Tomorrow Is For Sleeping: Why Blues? Why Gospel? Why Now?

28 12 2011

As the band’s reigning champion of record collecting, Billy has this to say on the subject…

This year was a fine year in music. I have an unhealthily interest in Tyler the Creator, Iceage, Odd Future (that’s not quite an endorsement, fuck holes!) and with less guilt, Tom Waits’ “Bad As Me”, M83‘s full length, Dum Dum Girls’ “Only in Dreams”, Washed Out, 6 songs off the latest Wilco, and two great one-man acts – Bill Callaghan’s latest might be my candidate for best lyrics (sorry OFWGKTA) And Austin singer-songwriter ((sounder))‘s EP all struck a chord.

Unfortunately, none of these records match the excitement that last year’s LCD Soundsystem “This Is Happening” or Kanye’s “Dark Twisted Beautiful Death Fantasy” sparked in me last year.  The closest candidates would be tUnE-yArDslatest, the seriously underrated Strokes summer album, SF’s Weekend, JCBUS van favorite JD McPherson‘s “Signs and Signifiers”, and this new Black Keys which I’m not sure what to do with other than like.  There’s also some nice easy listening like Feist, Florence & the Machine, and perhaps there’s been a Judy Collins reissue, if that’s your thing.

But the best records may have been from the crates for me. With money and uncertainty constantly at hand for the Western World, I have moved just left of the Soul crates this fall and found solace in the slim pickings of the blues and Gospel bins.

Here’s my top five after a week of digging through DC’s record bins and church basements while on a directing gig here in our nation’s Capitol.

1. Bye and Bye – The Davis Sisters

A haunting and sublime plea with the stark accompaniment of organ and piano only. I sprung this record on a very intoxicated version of the band last night, and to my amusement they were as inspired as me.

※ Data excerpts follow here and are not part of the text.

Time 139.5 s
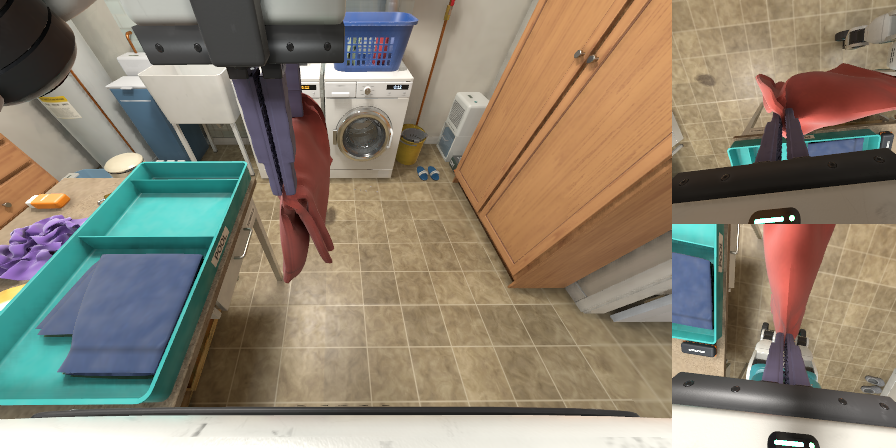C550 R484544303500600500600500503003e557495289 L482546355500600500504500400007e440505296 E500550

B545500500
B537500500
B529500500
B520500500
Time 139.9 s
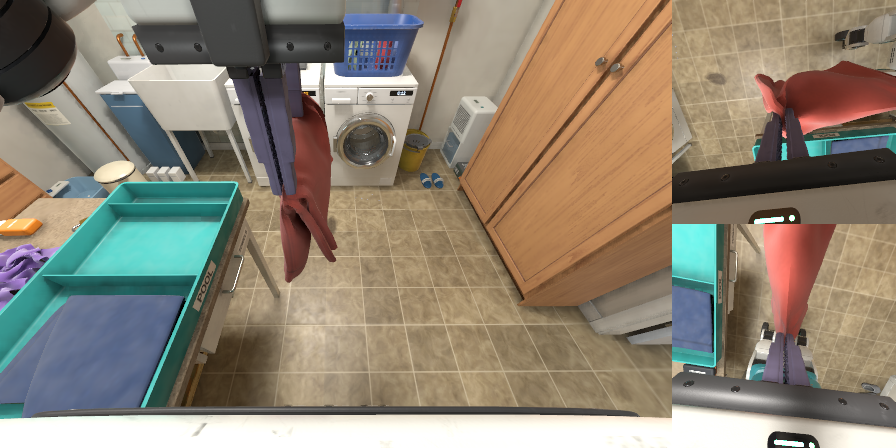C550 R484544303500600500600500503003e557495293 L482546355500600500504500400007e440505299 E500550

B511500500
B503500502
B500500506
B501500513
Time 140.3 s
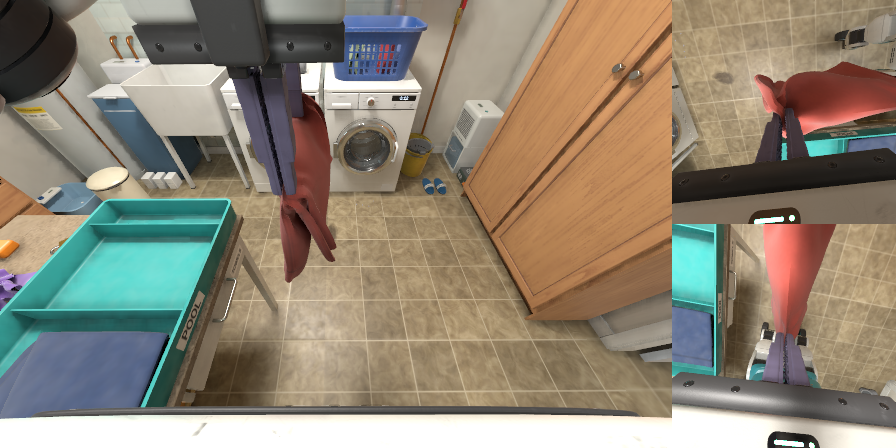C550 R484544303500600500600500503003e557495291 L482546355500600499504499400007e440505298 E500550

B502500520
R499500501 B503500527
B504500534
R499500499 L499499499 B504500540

2. Folk Singer LP- Muddy Waters

Cut during the first lull in Muddy’s great career, this folky record was a departure from his taut electric blues but features the first Chess session by Buddy Guy and ranks among Muddy’s most emotional work.

3. Jonah – Mighty Clouds of Joy

The MP3 of this does not do it justice. The guitars and bass are awesome albeit a bit wild. This sounds like The Impressions returning to the church.

4. Blood of Jesus – The Sensational Nightingales

If you’ve been listing to a lot of horror-core rap, some of these more macabre gospel lyrics might suit you. But it’s really the organ player the Nightingales employ and the strained testament of their voices that get me most.

5. I’m in the Mood – John Lee Hooker

What’s sexier than a double tracked reverb-laden baritone and a single mic’d foot stomp?

In these hard and uncertain times nothing rings more true than honest declarations of unhappiness and other earthly pleas for hope and help.